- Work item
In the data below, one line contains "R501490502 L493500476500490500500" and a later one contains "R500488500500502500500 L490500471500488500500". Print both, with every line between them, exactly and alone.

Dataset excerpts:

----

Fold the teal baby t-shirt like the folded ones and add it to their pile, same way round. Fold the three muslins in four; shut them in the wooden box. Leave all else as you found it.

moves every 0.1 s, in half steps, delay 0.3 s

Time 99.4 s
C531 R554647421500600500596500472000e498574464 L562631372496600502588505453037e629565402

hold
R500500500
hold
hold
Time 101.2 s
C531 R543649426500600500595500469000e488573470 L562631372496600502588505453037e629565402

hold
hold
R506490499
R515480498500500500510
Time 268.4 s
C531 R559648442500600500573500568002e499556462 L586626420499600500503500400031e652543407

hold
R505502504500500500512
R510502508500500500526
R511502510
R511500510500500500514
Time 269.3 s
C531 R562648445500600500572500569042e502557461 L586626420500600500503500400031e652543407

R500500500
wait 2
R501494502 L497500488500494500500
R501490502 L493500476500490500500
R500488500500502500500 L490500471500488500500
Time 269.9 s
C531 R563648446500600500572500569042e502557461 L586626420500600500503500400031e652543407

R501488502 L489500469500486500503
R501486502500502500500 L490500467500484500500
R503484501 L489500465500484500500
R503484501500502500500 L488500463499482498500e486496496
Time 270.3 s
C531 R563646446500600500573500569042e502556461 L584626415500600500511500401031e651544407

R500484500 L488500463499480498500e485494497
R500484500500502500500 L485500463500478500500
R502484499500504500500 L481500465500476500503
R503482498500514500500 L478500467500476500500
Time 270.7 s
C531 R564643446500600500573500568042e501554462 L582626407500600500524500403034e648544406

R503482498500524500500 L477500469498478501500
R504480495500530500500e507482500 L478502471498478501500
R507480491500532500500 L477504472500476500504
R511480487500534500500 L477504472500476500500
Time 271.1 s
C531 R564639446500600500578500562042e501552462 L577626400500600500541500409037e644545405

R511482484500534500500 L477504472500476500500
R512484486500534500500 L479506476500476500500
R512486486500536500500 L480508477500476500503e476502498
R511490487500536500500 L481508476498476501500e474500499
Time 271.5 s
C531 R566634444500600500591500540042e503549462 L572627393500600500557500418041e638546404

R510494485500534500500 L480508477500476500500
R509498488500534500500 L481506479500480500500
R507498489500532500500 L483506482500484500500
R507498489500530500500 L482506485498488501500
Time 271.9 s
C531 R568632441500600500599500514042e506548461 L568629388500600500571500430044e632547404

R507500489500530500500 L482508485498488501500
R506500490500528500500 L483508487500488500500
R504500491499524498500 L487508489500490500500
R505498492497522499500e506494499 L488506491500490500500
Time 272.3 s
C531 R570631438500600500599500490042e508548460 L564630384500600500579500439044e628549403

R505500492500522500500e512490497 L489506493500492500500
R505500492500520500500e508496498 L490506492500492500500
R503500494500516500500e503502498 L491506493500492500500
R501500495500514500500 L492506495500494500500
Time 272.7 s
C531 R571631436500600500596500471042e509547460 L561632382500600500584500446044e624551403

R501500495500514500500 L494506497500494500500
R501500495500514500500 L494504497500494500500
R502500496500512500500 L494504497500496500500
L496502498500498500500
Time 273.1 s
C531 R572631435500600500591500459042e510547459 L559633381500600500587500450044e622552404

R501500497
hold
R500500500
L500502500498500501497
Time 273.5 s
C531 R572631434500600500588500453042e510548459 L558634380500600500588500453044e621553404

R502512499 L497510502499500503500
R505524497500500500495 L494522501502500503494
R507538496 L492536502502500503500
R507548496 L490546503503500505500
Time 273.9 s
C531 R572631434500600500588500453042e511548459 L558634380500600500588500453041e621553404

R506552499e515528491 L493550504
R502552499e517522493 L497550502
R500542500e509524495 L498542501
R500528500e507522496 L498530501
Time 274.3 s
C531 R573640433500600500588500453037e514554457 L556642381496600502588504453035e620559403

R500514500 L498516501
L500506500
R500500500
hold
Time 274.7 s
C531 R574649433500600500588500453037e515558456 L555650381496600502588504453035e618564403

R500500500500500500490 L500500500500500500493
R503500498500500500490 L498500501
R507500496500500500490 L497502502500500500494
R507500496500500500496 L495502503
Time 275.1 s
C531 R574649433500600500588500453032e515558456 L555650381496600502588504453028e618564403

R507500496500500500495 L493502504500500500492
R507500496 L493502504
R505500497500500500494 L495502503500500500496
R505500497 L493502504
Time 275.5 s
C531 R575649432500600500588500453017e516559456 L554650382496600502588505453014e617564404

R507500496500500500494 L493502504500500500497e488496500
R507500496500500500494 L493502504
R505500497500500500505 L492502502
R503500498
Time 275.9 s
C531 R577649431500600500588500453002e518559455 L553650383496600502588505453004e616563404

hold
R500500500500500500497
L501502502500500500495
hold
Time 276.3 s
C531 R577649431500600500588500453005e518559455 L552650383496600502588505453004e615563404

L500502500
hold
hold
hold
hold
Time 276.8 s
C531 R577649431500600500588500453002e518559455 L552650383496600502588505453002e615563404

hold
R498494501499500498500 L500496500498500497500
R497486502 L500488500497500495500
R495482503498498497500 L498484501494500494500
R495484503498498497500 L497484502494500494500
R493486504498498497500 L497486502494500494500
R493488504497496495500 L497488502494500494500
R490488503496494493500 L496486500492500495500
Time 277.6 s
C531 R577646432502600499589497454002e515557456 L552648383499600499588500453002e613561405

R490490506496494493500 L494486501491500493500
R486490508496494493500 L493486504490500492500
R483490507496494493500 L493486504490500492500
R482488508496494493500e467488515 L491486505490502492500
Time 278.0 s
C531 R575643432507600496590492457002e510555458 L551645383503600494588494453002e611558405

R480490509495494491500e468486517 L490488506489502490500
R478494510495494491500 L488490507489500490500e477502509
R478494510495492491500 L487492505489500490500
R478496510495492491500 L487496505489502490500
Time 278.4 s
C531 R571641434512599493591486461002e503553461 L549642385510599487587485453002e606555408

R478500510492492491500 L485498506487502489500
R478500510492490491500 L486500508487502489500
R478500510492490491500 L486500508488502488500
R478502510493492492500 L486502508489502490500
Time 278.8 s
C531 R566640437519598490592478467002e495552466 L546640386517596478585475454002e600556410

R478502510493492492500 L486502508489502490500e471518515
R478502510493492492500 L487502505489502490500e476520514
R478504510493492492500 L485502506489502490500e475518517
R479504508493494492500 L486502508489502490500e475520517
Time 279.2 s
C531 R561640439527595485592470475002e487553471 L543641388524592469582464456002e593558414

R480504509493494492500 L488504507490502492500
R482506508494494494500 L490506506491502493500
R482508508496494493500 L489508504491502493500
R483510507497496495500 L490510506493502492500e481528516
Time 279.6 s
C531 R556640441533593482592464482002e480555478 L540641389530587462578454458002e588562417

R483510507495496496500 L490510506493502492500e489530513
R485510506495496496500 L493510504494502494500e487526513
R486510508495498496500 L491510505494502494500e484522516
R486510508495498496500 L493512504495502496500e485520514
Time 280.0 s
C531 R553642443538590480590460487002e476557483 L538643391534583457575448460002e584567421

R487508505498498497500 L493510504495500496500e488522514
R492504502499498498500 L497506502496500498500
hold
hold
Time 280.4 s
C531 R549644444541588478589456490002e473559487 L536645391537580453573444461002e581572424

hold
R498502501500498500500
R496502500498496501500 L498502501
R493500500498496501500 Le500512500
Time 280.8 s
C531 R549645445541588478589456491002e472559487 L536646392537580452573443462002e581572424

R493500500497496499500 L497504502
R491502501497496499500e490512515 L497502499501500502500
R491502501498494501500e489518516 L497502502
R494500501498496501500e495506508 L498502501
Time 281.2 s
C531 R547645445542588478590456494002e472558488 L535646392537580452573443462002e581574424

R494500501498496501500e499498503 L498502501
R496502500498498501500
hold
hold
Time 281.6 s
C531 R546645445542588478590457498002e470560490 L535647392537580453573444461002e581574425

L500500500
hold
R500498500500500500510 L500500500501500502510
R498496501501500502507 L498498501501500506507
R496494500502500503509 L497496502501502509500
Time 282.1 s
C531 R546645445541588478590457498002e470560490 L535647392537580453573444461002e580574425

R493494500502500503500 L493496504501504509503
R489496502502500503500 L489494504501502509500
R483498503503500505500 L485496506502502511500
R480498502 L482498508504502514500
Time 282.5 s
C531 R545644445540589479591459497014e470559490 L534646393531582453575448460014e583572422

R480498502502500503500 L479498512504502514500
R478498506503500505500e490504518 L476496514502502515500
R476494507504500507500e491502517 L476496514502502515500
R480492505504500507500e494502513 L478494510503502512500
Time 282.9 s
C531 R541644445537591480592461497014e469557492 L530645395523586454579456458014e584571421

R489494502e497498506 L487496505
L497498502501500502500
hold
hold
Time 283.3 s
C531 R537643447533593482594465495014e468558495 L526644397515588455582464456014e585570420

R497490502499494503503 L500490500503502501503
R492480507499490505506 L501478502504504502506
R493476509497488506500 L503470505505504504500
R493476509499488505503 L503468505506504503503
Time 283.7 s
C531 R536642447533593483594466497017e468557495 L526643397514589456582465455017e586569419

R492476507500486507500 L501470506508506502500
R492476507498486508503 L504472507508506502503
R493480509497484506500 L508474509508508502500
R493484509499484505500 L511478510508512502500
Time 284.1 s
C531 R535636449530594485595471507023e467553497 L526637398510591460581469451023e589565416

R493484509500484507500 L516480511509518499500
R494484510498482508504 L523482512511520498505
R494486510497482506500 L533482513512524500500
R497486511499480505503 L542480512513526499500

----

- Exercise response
R501490502 L493500476500490500500
R500488500500502500500 L490500471500488500500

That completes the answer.